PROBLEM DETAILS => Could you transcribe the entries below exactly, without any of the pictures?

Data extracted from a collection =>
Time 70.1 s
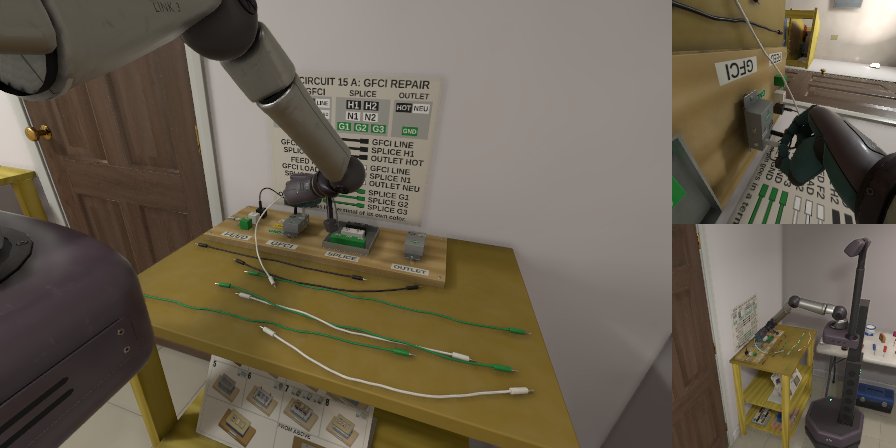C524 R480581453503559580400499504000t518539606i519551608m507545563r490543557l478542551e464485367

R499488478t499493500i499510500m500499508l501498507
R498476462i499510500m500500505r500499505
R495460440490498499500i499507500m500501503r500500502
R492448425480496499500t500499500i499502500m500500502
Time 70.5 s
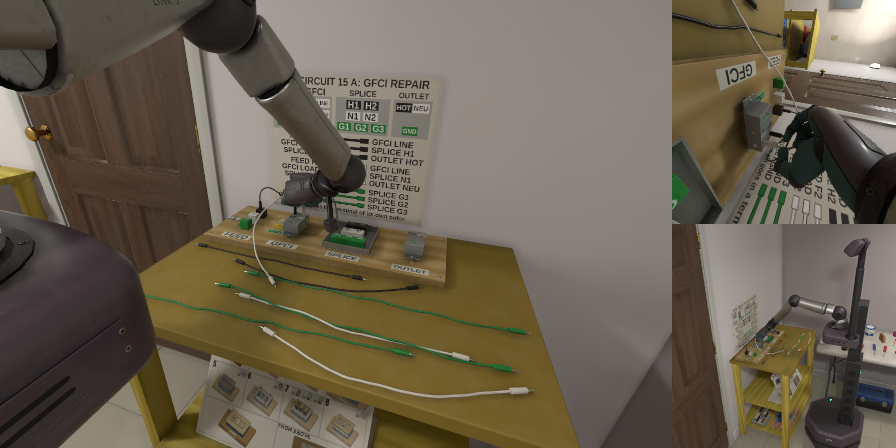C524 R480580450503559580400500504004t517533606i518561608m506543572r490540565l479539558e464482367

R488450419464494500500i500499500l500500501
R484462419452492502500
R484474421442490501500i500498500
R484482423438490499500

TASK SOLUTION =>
Time 70.1 s
C524 R480581453503559580400499504000t518539606i519551608m507545563r490543557l478542551e464485367

R499488478t499493500i499510500m500499508l501498507
R498476462i499510500m500500505r500499505
R495460440490498499500i499507500m500501503r500500502
R492448425480496499500t500499500i499502500m500500502
Time 70.5 s
C524 R480580450503559580400500504004t517533606i518561608m506543572r490540565l479539558e464482367

R488450419464494500500i500499500l500500501
R484462419452492502500
R484474421442490501500i500498500
R484482423438490499500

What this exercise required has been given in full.